Is it colorful?
Does it have an easy-to-grip handle?
A tongue and cheek cleaner?
Fancy circular bristles that clean even “the inaccessible spaces between the teeth?”
Or even better, charcoal bristles?
Maybe it’s electric and does most of the work for you.
(Not that you couldn’t manage without the electric motor, right?)
And don’t you wake up with it every morning?
And take leave of it every night, before going to bed?

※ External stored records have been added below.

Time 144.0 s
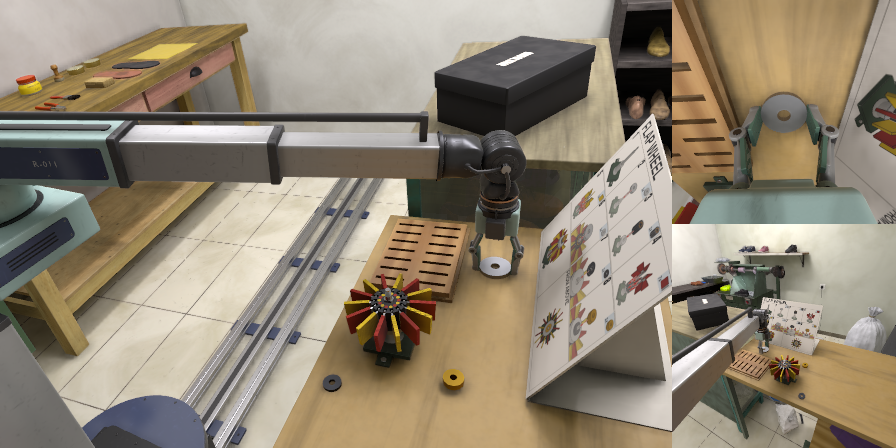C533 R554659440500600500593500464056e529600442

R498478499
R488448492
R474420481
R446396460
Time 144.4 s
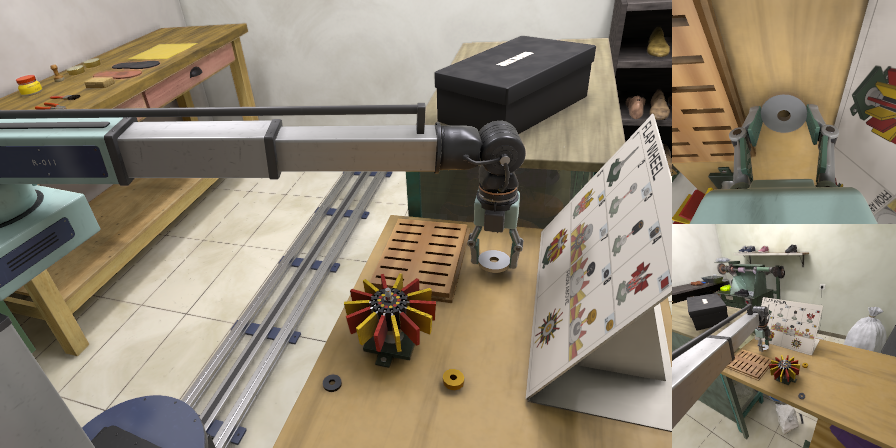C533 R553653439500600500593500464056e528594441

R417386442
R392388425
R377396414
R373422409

In other words, isn’t your toothbrush a small big deal in your life?
Trouble is, your toothbrush is probably made from plastic.

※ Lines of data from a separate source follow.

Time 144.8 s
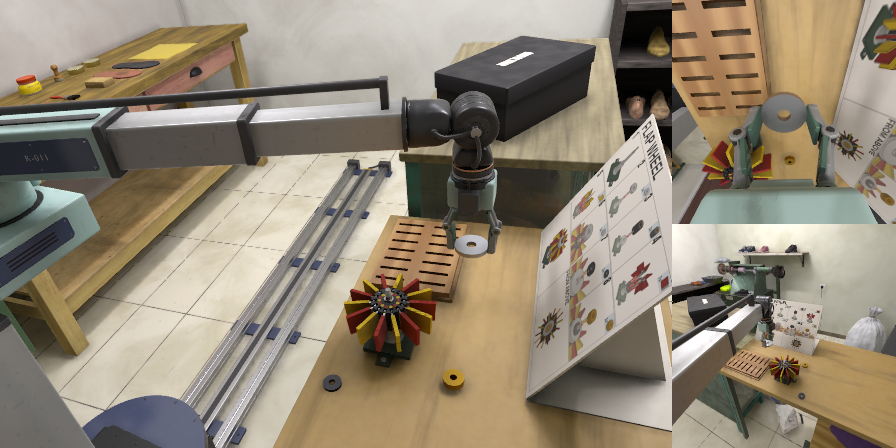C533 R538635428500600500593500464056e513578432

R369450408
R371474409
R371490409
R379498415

And it’s not going to decompose in the next 400 years or so.
Or get recycled.
Because, you know, a world in the grip of a pandemic has better things to do than recycle toothbrushes.

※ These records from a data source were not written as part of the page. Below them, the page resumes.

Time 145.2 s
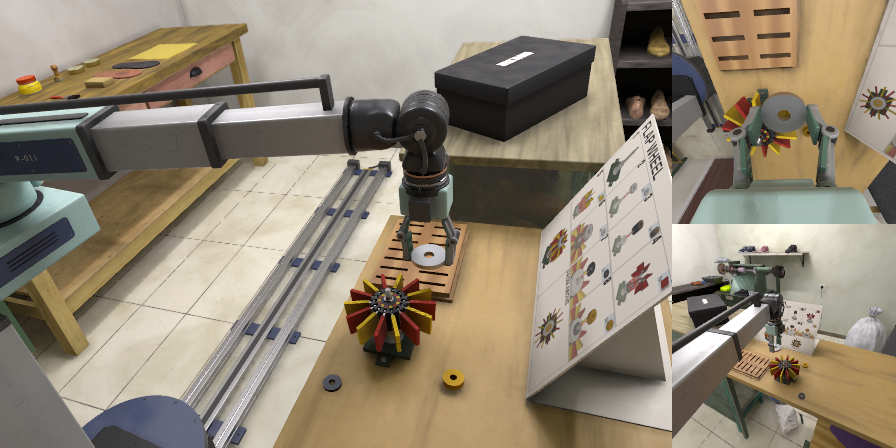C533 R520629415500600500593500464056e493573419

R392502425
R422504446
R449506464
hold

Just imagine the billions of toothbrushes we throw away every day.
They contribute to the plastic fever and cough that choke landfills worldwide.
Your toothbrush is a bigger environmental problem than you think.
Part of the problem is that it’s so small and negligible.
It’s one of those little things that we always take for granted.
Like the plastic bottle or the paper cup or the plastic food wrapping.
Some of us may not give our teeth much of a thought
until a tooth or two starts to protest
(after all, appreciating the state of not having a toothache takes some Zen practice)
much less do we care about our brushes.
I certainly didn’t until I realized that there are better alternatives out there.
Meet my first bamboo toothbrush…
A bamboo toothbrush is better than a plastic one because it is biodegradable.
Bamboo is not really a true wood but a plant that grows very fast.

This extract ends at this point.